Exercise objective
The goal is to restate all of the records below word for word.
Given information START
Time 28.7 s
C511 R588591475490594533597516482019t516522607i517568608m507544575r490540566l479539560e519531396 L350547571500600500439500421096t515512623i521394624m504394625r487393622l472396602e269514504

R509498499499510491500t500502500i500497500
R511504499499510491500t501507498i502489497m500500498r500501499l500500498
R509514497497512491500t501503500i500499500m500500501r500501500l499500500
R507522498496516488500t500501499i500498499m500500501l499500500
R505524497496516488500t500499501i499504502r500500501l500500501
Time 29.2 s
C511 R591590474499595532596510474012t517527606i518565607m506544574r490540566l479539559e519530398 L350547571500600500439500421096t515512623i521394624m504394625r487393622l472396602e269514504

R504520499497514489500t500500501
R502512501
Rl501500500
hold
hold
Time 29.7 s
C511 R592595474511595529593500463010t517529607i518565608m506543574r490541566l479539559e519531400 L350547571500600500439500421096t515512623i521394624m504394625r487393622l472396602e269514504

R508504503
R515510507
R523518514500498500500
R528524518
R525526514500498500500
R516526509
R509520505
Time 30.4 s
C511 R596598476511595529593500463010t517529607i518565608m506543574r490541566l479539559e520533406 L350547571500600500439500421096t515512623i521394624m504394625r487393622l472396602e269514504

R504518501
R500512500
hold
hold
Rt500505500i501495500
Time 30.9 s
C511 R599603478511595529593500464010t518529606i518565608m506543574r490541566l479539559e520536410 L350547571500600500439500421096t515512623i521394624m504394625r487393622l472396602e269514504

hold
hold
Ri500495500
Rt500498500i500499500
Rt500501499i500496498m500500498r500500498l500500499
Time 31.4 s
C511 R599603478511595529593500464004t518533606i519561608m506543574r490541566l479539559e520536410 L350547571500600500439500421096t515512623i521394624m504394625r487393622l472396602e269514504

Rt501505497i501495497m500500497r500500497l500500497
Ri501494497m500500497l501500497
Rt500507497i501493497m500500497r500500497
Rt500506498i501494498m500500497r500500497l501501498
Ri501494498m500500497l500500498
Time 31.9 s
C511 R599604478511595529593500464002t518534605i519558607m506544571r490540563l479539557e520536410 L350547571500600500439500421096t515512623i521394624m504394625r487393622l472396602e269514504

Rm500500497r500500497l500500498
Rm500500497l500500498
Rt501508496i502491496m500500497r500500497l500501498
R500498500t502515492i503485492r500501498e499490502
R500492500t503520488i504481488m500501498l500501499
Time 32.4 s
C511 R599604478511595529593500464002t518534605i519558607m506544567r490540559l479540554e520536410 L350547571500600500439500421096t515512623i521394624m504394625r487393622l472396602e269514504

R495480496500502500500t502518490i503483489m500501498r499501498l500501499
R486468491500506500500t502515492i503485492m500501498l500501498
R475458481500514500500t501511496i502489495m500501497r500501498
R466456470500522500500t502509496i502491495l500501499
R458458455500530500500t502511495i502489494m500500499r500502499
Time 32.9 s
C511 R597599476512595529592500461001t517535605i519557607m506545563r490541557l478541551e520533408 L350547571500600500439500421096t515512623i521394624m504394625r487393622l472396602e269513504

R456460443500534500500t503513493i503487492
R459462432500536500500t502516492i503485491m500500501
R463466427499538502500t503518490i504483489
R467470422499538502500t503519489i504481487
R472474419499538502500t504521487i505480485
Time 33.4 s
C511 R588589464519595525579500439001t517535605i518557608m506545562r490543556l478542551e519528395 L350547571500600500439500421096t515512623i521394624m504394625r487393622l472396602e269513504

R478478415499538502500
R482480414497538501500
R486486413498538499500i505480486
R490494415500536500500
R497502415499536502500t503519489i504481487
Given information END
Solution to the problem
Time 28.7 s
C511 R588591475490594533597516482019t516522607i517568608m507544575r490540566l479539560e519531396 L350547571500600500439500421096t515512623i521394624m504394625r487393622l472396602e269514504

R509498499499510491500t500502500i500497500
R511504499499510491500t501507498i502489497m500500498r500501499l500500498
R509514497497512491500t501503500i500499500m500500501r500501500l499500500
R507522498496516488500t500501499i500498499m500500501l499500500
R505524497496516488500t500499501i499504502r500500501l500500501
Time 29.2 s
C511 R591590474499595532596510474012t517527606i518565607m506544574r490540566l479539559e519530398 L350547571500600500439500421096t515512623i521394624m504394625r487393622l472396602e269514504

R504520499497514489500t500500501
R502512501
Rl501500500
hold
hold
Time 29.7 s
C511 R592595474511595529593500463010t517529607i518565608m506543574r490541566l479539559e519531400 L350547571500600500439500421096t515512623i521394624m504394625r487393622l472396602e269514504

R508504503
R515510507
R523518514500498500500
R528524518
R525526514500498500500
R516526509
R509520505
Time 30.4 s
C511 R596598476511595529593500463010t517529607i518565608m506543574r490541566l479539559e520533406 L350547571500600500439500421096t515512623i521394624m504394625r487393622l472396602e269514504

R504518501
R500512500
hold
hold
Rt500505500i501495500
Time 30.9 s
C511 R599603478511595529593500464010t518529606i518565608m506543574r490541566l479539559e520536410 L350547571500600500439500421096t515512623i521394624m504394625r487393622l472396602e269514504

hold
hold
Ri500495500
Rt500498500i500499500
Rt500501499i500496498m500500498r500500498l500500499
Time 31.4 s
C511 R599603478511595529593500464004t518533606i519561608m506543574r490541566l479539559e520536410 L350547571500600500439500421096t515512623i521394624m504394625r487393622l472396602e269514504

Rt501505497i501495497m500500497r500500497l500500497
Ri501494497m500500497l501500497
Rt500507497i501493497m500500497r500500497
Rt500506498i501494498m500500497r500500497l501501498
Ri501494498m500500497l500500498
Time 31.9 s
C511 R599604478511595529593500464002t518534605i519558607m506544571r490540563l479539557e520536410 L350547571500600500439500421096t515512623i521394624m504394625r487393622l472396602e269514504

Rm500500497r500500497l500500498
Rm500500497l500500498
Rt501508496i502491496m500500497r500500497l500501498
R500498500t502515492i503485492r500501498e499490502
R500492500t503520488i504481488m500501498l500501499
Time 32.4 s
C511 R599604478511595529593500464002t518534605i519558607m506544567r490540559l479540554e520536410 L350547571500600500439500421096t515512623i521394624m504394625r487393622l472396602e269514504

R495480496500502500500t502518490i503483489m500501498r499501498l500501499
R486468491500506500500t502515492i503485492m500501498l500501498
R475458481500514500500t501511496i502489495m500501497r500501498
R466456470500522500500t502509496i502491495l500501499
R458458455500530500500t502511495i502489494m500500499r500502499
Time 32.9 s
C511 R597599476512595529592500461001t517535605i519557607m506545563r490541557l478541551e520533408 L350547571500600500439500421096t515512623i521394624m504394625r487393622l472396602e269513504

R456460443500534500500t503513493i503487492
R459462432500536500500t502516492i503485491m500500501
R463466427499538502500t503518490i504483489
R467470422499538502500t503519489i504481487
R472474419499538502500t504521487i505480485
Time 33.4 s
C511 R588589464519595525579500439001t517535605i518557608m506545562r490543556l478542551e519528395 L350547571500600500439500421096t515512623i521394624m504394625r487393622l472396602e269513504

R478478415499538502500
R482480414497538501500
R486486413498538499500i505480486
R490494415500536500500
R497502415499536502500t503519489i504481487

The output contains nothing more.